Post-schizophrenic depression may be characterized where a depressive episode arises in the aftermath of a schizophrenic illness where some low-level schizophrenic symptoms may still be present.
Simple schizophrenia may be characterized by insidious and progressive development of prominent negative symptoms with no history of psychotic episodes.
In some embodiments, methods are provided for treating psychotic symptoms that may be present in other mental disorders, including, but not limited to, bipolar disorder, borderline personality disorder, drug intoxication, and drug-induced psychosis.
In another embodiment, methods for treating delusions (e.g., “non-bizarre”) that may be present in, for example, delusional disorder are provided.
Also provided are methods for treating social withdrawal in conditions including, but not limited to, social anxiety disorder, avoidant personality disorder, and schizotypal personality disorder.
Additionally, methods are provided for treating obsessive-compulsive disorder (OCD).

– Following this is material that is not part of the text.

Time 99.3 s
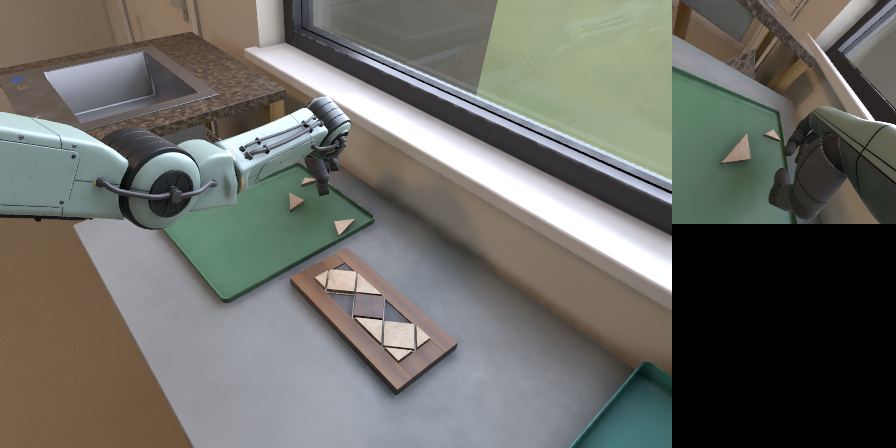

Also provided herein is a method of modulating an autism target gene expression in a cell comprising contacting a cell with the combinations described herein, e.g., an effective amount of GLYX-13 and one or more NMDAR antagonists. The autism gene expression may be for example, selected from ABAT, APOE, CHRNA4, GABRAS, GFAP, GRIN2A, PDYN, and PENK. In another embodiment, a method of modulating synaptic plasticity in a patient suffering from a synaptic plasticity related disorder is provided, comprising administering the combinations described herein, e.g., an effective amount of GLYX-13 and one or more NMDAR antagonists.

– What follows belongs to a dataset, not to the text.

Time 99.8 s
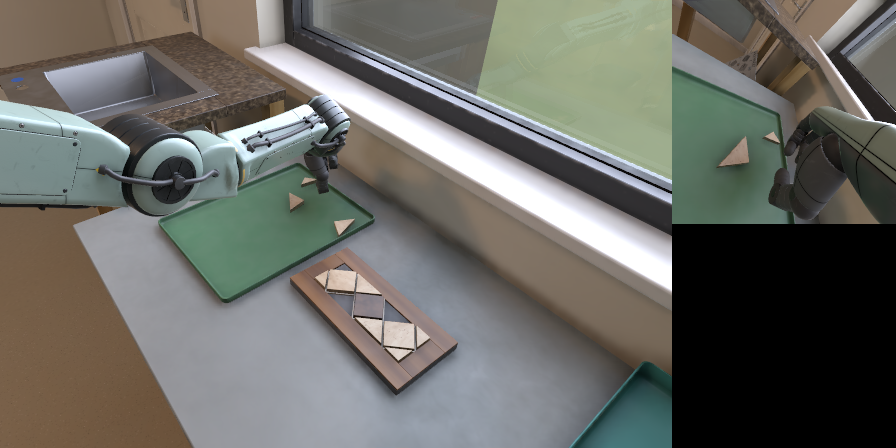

In another embodiment, a method of treating Alzheimer's disease, or e.g., treatment of memory loss that e.g., accompanies early stage Alzheimer's disease, in a patient in need thereof is provided, comprising administering the combinations described herein, e.g., an effective amount of GLYX-13 and one or more NMDAR antagonists. Also provided herein is a method of modulating an Alzheimer's amyloid protein (e.g., beta amyloid peptide, e.g. the isoform Aβ_1-42), in-vitro or in-vivo (e.g. in a cell) comprising contacting the protein with the combinations described herein, e.g., an effective amount of GLYX-13 and one or more NMDAR antagonists. For example, in some embodiments, GLYX-13 or another disclosed compound may block the ability of such amyloid protein to inhibit long-term potentiation in hippocampal slices as well as apoptotic neuronal cell death. In some embodiments, a disclosed compound (e.g., GLYX-13) may provide neuroprotective properties to a Alzheimer's patient in need thereof, for example, may provide a therapeutic effect on later stage Alzheimer's—associated neuronal cell death.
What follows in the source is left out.